Записки из арабской тюрьмы (Правдин) - страница 67

Видимо, обрадовавшись совершенной сделке, Тамил устроил праздничный ужин. Меня угостили жареной бараниной, картофелем фри, салатом из помидоров и кока-колой, купленной в тюремном магазине. После пригласили на десерт.

Мускулистый, с ног до головы покрытый татуировками и шрамами от многочисленных порезов, уголовник Хасан принялся готовить напиток — смесь-балдейку. Для этого он налил в пластиковую полуторалитровую бутыль из-под минералки водопроводную воду. Кстати, в Тунисе хорошая вода, и если в нее не добавлять хлорку, то по вкусу не отличишь от той, которая продается в магазине под маркой минеральной. А может, так и поступают, кто его знает. Так вот, заполнил водой бутыль, насыпал жменю сухой хлорки, а дальше стал крошить в нее различные таблетки, имевшиеся у него в наличии. Там были и сердечные, и обезболивающие, одним словом, все, что нашлось в камере. Закрыл пробкой и принялся с силой трясти, корча при этом ужасные рожи и подмигивая, играя татуированными веками. Зрелище, конечно, еще то!

Пока готовился этот коктейль «Аля Торчок», капран предложил сыграть в шашки на интерес. Надо сказать, что в тюрьмах Туниса играют в шашки (дама), нарды (шишбиш), шахматы (шатрандж). В карты играть боятся, так как начальство запрещает, хотя на воле в кофейнях довольно часто можно встретить играющих в карты местных мужиков. Я пытался изготовить самопальные карты и научить их играть в «тысячу», но желающих не нашлось, поэтому отказался от этой затей.

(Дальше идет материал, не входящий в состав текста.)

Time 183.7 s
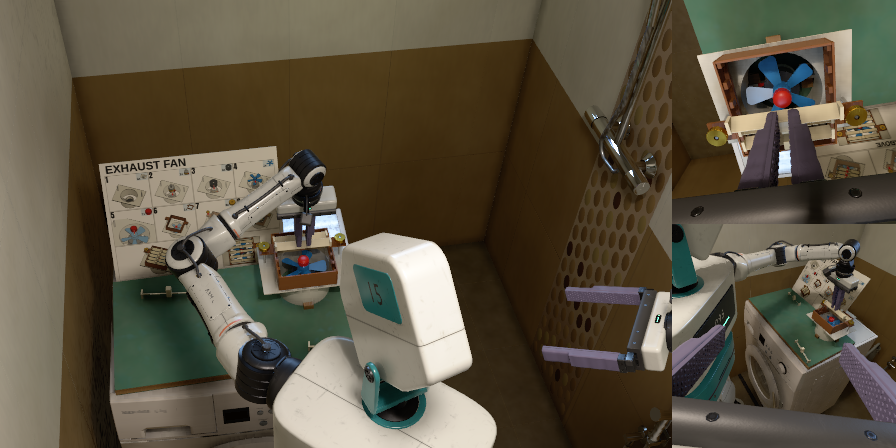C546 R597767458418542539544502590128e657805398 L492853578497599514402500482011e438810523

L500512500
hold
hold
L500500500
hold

Проиграв пару партий, так как давно не держал шашек в руках, да и обстановка не очень располагала к игре, очень развеселил народ в камере. Все с интересом следили за игрой, и мой проигрыш обрадовал арабское население темницы. Ну, а если учесть, что я был единственным неарабом, то понятно, за кого все болели.

К этому времени гремучий коктейль созрел, и я удостоился чести отведать его с новоявленными «братанами». Хасан первым сделал глоток, выпучил глаза, отрыгнул хлоркой и произнес: «Беги! (Хорошо!)» Затем передал бутыль мне.

Я не стал отказываться, боясь нарушить законы гостеприимства, и сделал малюсенький глоточек. О, боже! Ничего отвратней и мерзопакостней я никогда в своей жизни до этого не пробовал. Голимая хлорка, вперемешку с горьковато-сладковатым вкусом таблеток, острой бритвой прошлась по моей ротоглотке! Хорошо этот придурок добавил несколько кусочков сахара, видно, чтоб не так противно было усугублять, а иначе выплеснул бы содержимое своего желудка ему в татуировано-изрезанную харю.

— О, беги! — вторил ему я. — Но больше не хочу!